1. Cluster 1: High Installment & Frequency Users

  • These customers prefer frequent installment payments and rarely make large one-time purchases.
  • Strategy: Offer personalized installment plans and loyalty programs to retain them.

2. Cluster 2: One-Time Payment Users

  • Customers who favor large one-time purchases and seldom use installment options.
  • Strategy: Incentivize upfront payments through limited-time offers and discounts.

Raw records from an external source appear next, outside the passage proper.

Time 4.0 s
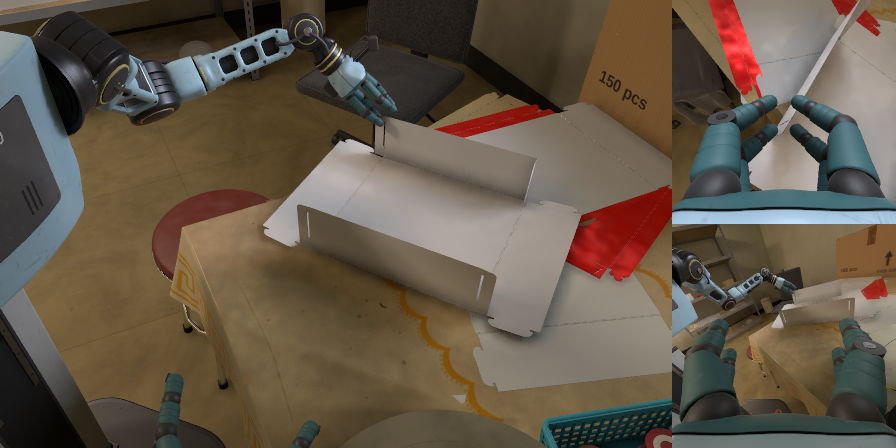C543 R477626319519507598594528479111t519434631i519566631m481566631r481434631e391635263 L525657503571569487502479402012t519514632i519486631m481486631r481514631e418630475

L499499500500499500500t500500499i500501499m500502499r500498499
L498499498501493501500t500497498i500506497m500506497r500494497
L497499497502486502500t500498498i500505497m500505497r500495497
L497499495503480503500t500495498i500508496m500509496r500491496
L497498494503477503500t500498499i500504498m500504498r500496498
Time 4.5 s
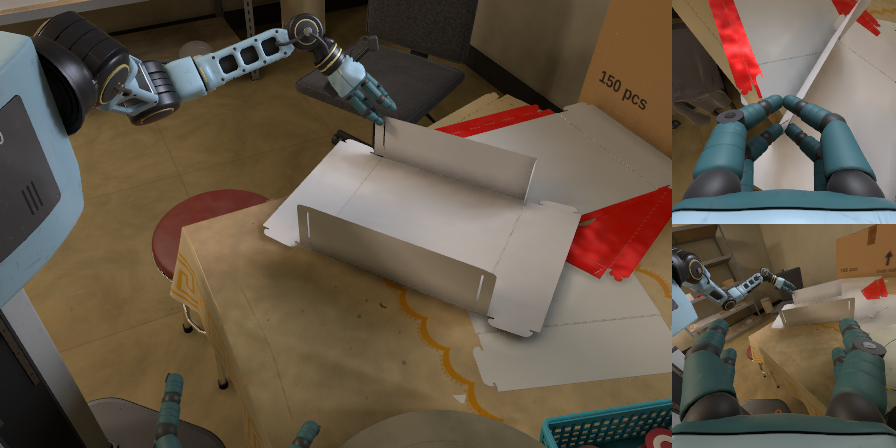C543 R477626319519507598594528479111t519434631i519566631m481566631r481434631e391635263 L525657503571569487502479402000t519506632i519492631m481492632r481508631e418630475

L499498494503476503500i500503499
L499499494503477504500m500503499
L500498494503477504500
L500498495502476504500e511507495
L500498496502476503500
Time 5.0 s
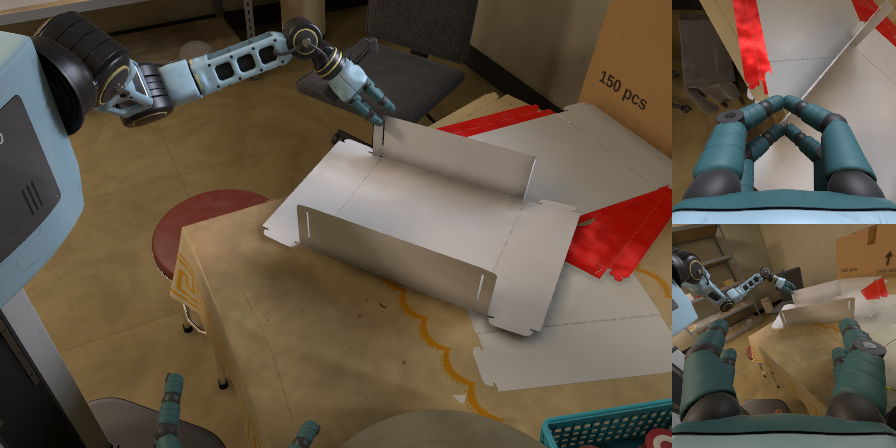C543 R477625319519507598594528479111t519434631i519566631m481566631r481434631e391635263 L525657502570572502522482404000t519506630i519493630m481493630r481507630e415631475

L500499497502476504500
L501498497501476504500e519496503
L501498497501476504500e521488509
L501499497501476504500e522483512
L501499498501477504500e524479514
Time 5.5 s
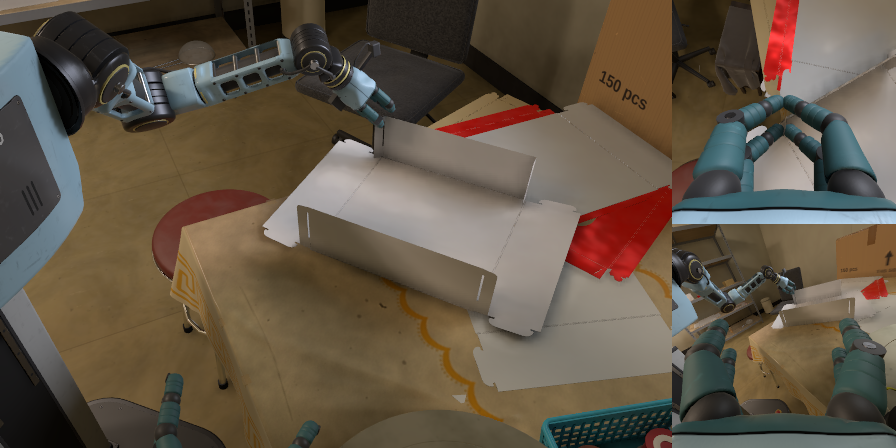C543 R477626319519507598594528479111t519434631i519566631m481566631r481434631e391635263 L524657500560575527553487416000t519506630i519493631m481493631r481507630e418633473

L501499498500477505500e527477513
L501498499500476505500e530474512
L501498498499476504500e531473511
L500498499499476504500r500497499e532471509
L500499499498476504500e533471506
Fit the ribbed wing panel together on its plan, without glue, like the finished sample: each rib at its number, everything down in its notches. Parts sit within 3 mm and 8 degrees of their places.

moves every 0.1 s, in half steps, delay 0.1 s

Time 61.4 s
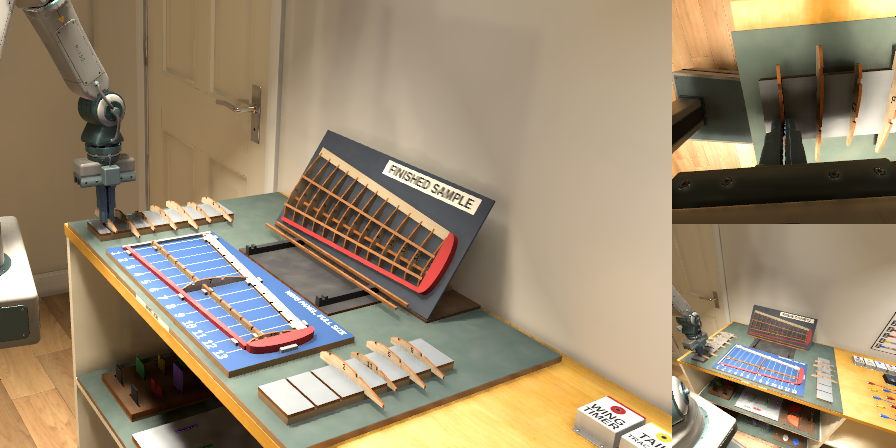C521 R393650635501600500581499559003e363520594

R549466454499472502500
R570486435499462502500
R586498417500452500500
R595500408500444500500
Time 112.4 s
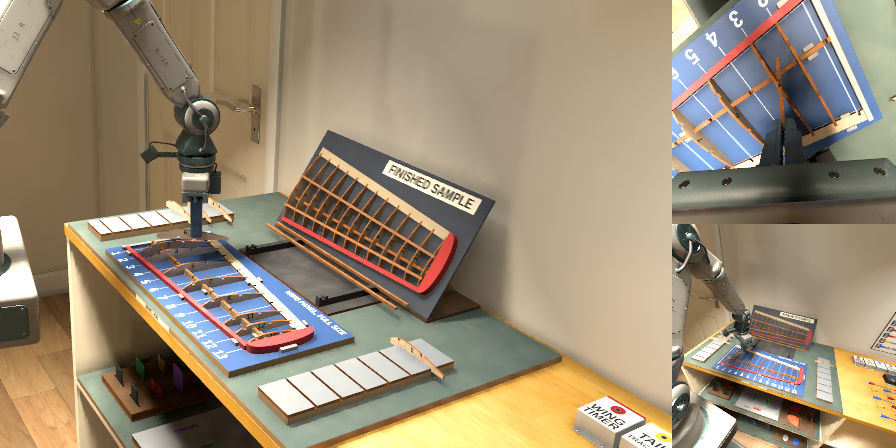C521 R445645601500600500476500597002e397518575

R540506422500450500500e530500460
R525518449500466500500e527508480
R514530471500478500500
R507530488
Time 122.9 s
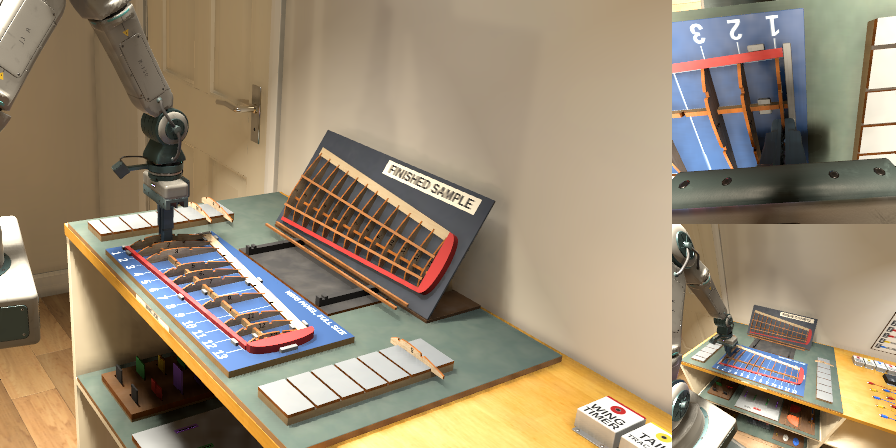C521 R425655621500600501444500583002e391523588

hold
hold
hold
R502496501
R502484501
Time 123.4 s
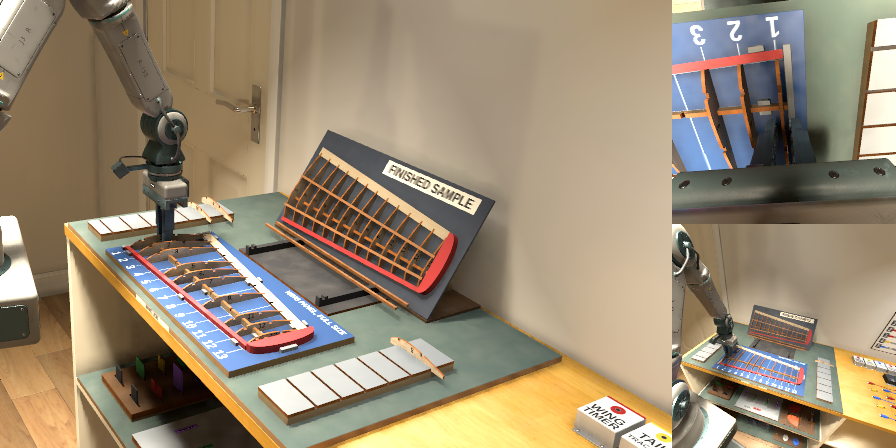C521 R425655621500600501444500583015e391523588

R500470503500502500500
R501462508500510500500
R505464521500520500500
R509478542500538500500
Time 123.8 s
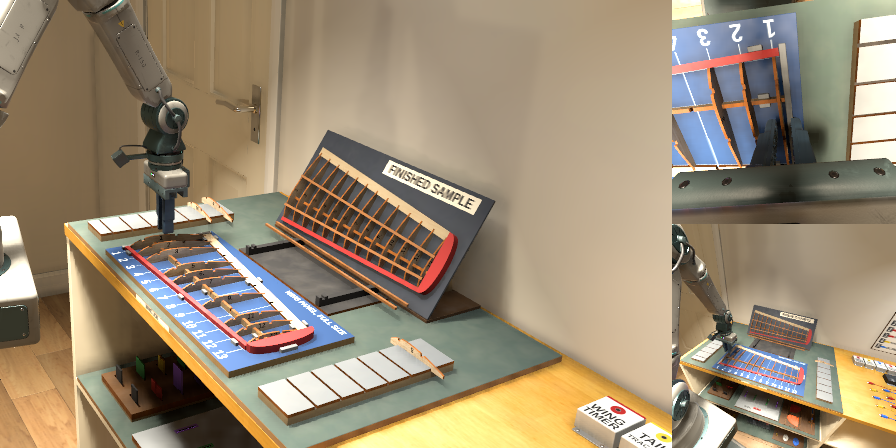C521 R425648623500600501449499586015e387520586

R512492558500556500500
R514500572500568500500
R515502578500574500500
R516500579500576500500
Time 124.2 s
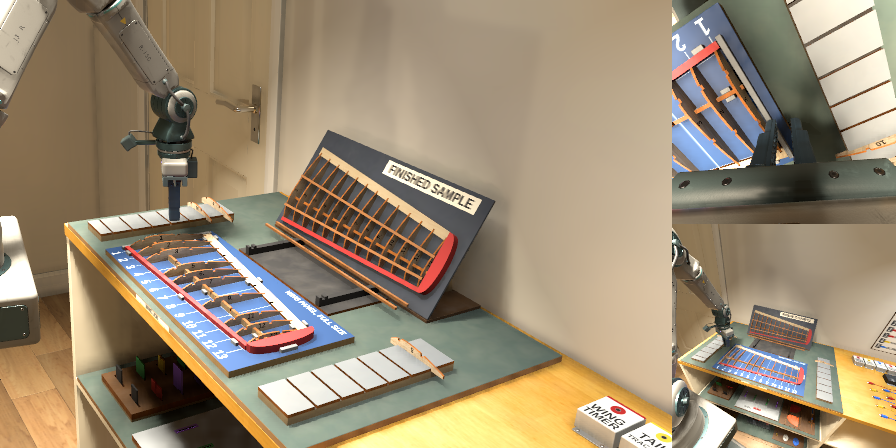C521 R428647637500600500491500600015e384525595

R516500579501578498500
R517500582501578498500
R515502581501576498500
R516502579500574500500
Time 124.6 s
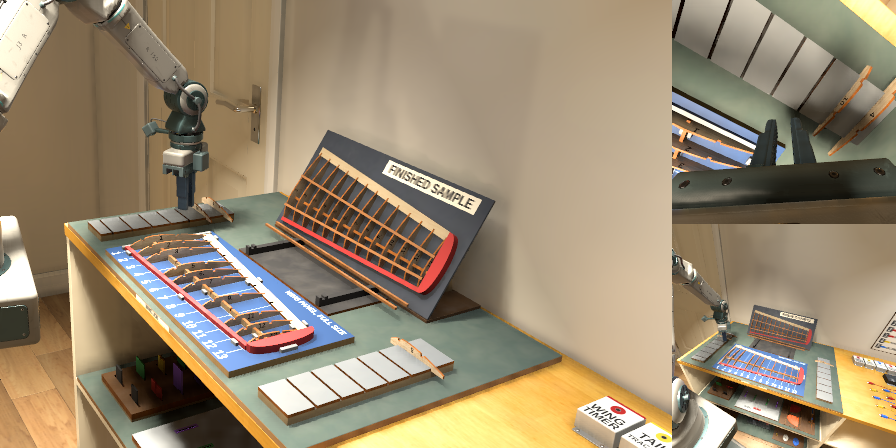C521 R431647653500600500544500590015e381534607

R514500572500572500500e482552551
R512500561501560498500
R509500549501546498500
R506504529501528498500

3. Cluster 3: Moderate Installment Users

  • A balanced approach between one-time and installment payments.
  • Strategy: Educate customers on the benefits of installment options.

4. Cluster 4: Cash-Dependent Users

  • Customers who frequently withdraw cash advances and prefer installment payments.
  • Strategy: Introduce cash-back incentives for installment purchases to reduce cash dependency.

5. Cluster 5: Mixed Payment Users

  • A mixture of one-time and installment payments with moderate cash advances.
  • Strategy: Offer flexible payment plans and product bundles.

6. Cluster 6: High Cash-Advance Users

  • Heavy reliance on cash withdrawals with occasional installment purchases.
  • Strategy: Promote financial literacy and responsible spending habits.

7. Cluster 7: High Frequency Cash-Advance Users

  • Frequent installment users with a moderate preference for cash withdrawals.
  • Strategy: Implement exclusive membership programs with targeted promotions.

Technical Skills

  • Python: For implementing the entire workflow, including data preprocessing and modeling.
  • Pandas & NumPy: For data manipulation, feature engineering, and numerical operations.
  • Scikit-Learn: For applying PCA, K-Means, and evaluation metrics like the silhouette score.
  • Matplotlib & Seaborn: For visualizing the scree plot, elbow plot, and cluster separations.
  • KNN Imputer: For imputing missing values in critical features.
  • StandardScaler: For feature standardization.
  • K-Means Clustering: For customer segmentation.
  • Principal Component Analysis (PCA): For dimensionality reduction.

Conclusion

This project successfully segmented credit card customers based on their spending patterns, providing actionable insights for targeted marketing. The combination of PCA and K-Means Clustering helped in identifying distinct customer behaviors, enabling personalized marketing strategies. This segmentation can help financial institutions better serve their customers by aligning their products with customer needs and preferences.